[cfe-dev] Does a inline assembly or a memory barrier disable optimizations in a function

Jeffrey Walton noloader at gmail.com
Sun Aug 2 09:24:51 PDT 2015


On Sun, Aug 2, 2015 at 11:49 AM, Reid Kleckner <rnk at google.com> wrote:
> That construct is just a memory barrier that applies to escaped objects.
> Dead stores to unescaped locals for example will be removed during SSA
> conversion.
>
OK, thanks. That should probably be documented because its different
behavior from GCC.

Its important information for someone writing a zeroizer for
compliance reasons, like FIPS 140. (it might even cause a security
related defect).

Jeff

> On Aug 1, 2015 9:29 PM, "Jeffrey Walton" <noloader at gmail.com> wrote:
>>
>> GCC disables optimizations in a function if it encounters inline
>> assembly.
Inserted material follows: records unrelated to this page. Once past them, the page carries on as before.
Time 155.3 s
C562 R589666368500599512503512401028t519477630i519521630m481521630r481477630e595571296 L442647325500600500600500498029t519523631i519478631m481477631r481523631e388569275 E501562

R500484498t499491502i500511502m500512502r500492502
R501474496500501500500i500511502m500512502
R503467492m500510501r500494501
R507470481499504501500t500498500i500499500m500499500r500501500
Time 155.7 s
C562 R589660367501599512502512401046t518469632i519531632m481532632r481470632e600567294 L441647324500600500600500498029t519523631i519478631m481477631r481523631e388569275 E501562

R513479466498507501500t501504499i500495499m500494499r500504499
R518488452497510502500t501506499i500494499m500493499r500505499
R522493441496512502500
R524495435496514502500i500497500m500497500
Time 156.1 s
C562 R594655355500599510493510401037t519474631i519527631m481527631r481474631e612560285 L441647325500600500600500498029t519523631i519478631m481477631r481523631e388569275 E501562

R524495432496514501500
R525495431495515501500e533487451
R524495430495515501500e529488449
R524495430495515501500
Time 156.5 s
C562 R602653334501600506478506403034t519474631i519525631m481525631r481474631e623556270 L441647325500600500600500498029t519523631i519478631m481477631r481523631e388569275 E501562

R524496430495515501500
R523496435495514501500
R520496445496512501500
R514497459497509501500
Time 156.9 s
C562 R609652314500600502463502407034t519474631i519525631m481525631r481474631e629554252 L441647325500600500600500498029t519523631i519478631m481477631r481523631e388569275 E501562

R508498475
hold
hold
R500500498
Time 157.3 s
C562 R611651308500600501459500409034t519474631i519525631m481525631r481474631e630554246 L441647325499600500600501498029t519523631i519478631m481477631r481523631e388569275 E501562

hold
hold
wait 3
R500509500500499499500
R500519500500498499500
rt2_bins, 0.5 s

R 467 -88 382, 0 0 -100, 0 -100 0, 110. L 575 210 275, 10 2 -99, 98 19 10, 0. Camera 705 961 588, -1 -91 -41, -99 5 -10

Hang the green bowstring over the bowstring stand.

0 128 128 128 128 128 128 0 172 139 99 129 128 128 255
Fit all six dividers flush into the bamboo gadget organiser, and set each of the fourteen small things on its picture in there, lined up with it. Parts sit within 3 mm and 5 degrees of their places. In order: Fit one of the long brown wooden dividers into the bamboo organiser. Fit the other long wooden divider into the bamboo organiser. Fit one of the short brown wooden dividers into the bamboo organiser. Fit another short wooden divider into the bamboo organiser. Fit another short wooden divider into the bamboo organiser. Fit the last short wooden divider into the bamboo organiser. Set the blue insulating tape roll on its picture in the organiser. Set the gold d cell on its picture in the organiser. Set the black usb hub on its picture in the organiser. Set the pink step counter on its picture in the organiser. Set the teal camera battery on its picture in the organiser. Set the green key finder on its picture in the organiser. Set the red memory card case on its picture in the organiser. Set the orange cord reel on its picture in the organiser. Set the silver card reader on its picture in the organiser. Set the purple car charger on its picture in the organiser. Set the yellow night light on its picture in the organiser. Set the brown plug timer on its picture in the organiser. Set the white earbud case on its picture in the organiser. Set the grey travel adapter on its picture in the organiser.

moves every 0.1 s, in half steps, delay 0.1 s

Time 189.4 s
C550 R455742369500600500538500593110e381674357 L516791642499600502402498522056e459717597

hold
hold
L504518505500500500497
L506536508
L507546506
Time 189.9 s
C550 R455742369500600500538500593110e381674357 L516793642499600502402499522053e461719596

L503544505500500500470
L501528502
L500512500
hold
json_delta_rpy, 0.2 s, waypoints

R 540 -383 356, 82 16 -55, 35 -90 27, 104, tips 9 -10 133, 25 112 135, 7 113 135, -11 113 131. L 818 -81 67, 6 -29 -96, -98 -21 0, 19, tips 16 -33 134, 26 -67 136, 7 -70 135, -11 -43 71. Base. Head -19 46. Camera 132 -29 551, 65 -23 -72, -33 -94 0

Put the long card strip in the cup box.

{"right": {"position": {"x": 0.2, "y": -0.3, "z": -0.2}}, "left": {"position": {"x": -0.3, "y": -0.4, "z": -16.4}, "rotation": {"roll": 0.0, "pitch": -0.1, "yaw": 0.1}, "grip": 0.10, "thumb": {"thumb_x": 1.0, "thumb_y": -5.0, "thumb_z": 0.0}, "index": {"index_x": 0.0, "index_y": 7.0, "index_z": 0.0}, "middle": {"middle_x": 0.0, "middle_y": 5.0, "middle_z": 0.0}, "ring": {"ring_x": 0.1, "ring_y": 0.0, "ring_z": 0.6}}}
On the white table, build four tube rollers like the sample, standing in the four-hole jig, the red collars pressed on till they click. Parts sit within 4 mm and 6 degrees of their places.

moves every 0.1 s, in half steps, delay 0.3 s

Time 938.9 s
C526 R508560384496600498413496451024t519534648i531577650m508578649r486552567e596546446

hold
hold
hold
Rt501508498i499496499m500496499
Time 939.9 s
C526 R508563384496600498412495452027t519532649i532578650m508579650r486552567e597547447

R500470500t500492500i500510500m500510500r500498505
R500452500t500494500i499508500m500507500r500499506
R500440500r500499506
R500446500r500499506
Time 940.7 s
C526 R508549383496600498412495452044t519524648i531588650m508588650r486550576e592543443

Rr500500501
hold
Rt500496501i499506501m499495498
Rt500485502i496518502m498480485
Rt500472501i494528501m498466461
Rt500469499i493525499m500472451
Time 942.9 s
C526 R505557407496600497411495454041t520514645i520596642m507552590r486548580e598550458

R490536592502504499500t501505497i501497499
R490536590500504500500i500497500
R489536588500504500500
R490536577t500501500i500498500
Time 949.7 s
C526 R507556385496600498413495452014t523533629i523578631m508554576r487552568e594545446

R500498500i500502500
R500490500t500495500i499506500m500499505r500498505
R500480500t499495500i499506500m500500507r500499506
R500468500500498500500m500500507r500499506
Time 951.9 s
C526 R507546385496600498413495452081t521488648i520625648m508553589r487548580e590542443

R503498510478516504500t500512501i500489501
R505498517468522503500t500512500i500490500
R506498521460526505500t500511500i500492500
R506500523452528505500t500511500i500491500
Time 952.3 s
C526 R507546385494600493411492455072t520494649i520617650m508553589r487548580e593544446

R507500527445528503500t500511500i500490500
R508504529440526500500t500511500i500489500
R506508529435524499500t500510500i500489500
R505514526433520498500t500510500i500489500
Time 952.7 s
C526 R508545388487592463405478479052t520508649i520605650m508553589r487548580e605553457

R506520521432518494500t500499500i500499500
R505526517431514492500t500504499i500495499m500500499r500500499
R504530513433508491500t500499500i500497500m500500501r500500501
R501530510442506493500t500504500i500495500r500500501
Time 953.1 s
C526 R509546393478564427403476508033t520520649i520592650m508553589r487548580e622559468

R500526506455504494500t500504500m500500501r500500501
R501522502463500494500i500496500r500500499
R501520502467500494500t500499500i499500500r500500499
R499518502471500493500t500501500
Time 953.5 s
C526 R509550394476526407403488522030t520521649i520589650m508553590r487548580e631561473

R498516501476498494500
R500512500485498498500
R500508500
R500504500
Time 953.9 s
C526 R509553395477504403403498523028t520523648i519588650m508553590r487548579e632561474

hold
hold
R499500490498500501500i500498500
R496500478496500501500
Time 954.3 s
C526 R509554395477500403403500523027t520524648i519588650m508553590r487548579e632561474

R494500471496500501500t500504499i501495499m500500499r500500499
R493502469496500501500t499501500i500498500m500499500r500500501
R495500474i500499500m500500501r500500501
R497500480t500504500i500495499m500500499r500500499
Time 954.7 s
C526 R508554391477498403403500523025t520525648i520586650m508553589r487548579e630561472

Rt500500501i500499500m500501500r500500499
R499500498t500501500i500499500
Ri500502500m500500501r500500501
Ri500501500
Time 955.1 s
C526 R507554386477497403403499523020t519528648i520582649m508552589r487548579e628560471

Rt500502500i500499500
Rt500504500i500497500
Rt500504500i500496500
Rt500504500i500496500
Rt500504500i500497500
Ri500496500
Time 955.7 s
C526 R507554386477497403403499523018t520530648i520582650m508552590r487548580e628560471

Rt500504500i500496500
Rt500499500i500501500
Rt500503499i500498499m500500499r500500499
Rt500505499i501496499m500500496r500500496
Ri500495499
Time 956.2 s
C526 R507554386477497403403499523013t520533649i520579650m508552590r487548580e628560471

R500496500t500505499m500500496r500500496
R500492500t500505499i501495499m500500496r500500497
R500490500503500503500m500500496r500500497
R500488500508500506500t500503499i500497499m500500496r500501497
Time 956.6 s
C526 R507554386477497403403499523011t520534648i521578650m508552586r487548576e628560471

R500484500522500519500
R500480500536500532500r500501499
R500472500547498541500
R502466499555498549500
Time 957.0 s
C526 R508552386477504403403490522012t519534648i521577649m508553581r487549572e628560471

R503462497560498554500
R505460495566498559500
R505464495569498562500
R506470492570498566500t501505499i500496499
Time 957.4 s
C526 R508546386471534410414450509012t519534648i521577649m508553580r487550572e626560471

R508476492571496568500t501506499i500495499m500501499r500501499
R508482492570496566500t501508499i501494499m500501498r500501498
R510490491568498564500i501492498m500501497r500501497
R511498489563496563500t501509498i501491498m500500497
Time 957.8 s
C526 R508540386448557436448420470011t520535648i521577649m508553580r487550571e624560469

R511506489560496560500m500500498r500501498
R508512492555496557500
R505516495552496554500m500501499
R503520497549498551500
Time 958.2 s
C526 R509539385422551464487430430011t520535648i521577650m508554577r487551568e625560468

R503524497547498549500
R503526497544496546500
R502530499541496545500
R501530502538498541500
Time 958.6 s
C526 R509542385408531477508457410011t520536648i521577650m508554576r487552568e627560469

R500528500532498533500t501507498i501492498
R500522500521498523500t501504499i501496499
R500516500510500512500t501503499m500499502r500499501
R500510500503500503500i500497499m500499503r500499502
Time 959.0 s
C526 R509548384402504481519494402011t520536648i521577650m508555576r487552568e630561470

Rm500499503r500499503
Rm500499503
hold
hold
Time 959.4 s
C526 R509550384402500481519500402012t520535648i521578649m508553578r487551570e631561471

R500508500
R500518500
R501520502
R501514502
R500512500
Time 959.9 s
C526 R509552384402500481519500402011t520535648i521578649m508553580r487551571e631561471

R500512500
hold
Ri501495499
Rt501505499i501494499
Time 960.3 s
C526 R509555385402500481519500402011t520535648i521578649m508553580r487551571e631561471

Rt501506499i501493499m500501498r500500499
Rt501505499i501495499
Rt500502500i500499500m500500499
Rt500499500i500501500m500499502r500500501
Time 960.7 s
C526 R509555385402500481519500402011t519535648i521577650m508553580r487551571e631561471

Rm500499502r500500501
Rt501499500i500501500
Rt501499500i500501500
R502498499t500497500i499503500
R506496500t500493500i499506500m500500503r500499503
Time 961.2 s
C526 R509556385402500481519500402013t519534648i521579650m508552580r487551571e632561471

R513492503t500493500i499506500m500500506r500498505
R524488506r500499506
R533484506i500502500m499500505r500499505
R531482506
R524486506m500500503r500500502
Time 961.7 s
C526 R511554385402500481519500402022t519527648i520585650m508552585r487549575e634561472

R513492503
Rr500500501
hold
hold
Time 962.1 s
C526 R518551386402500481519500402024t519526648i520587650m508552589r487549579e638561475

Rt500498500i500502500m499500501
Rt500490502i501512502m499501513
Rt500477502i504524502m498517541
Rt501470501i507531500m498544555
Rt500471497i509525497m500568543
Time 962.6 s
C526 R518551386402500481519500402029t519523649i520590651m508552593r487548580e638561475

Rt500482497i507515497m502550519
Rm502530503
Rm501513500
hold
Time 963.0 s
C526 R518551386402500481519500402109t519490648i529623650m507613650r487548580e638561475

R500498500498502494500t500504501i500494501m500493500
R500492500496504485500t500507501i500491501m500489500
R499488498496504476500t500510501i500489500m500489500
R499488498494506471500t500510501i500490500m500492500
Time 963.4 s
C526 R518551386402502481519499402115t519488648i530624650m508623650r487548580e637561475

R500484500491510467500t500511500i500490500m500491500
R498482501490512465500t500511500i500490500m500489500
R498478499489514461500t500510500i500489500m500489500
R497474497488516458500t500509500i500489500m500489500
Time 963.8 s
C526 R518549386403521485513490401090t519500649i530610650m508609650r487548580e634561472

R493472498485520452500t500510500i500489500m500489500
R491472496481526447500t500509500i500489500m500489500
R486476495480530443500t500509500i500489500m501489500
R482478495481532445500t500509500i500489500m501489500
That means we can use a memory barrier to ensure dead stores
>> are not optimized out:
>>
>>     delete m_ptr;
>>     m_ptr = NULL:
>>
>>     __asm__ __volatile__ ("" ::: "memory");
>>
>> Clang defines __GNUC__, but its not clear to me if the same behavior
>> is present. Looking at Language Compatibility at
>> http://clang.llvm.org/compatibility.html, there is no discussion of
>> the behavior.
>>
>> Does inline assembly or a memory barrier tame the optimizer in a
>> function so that dead stores are not removed?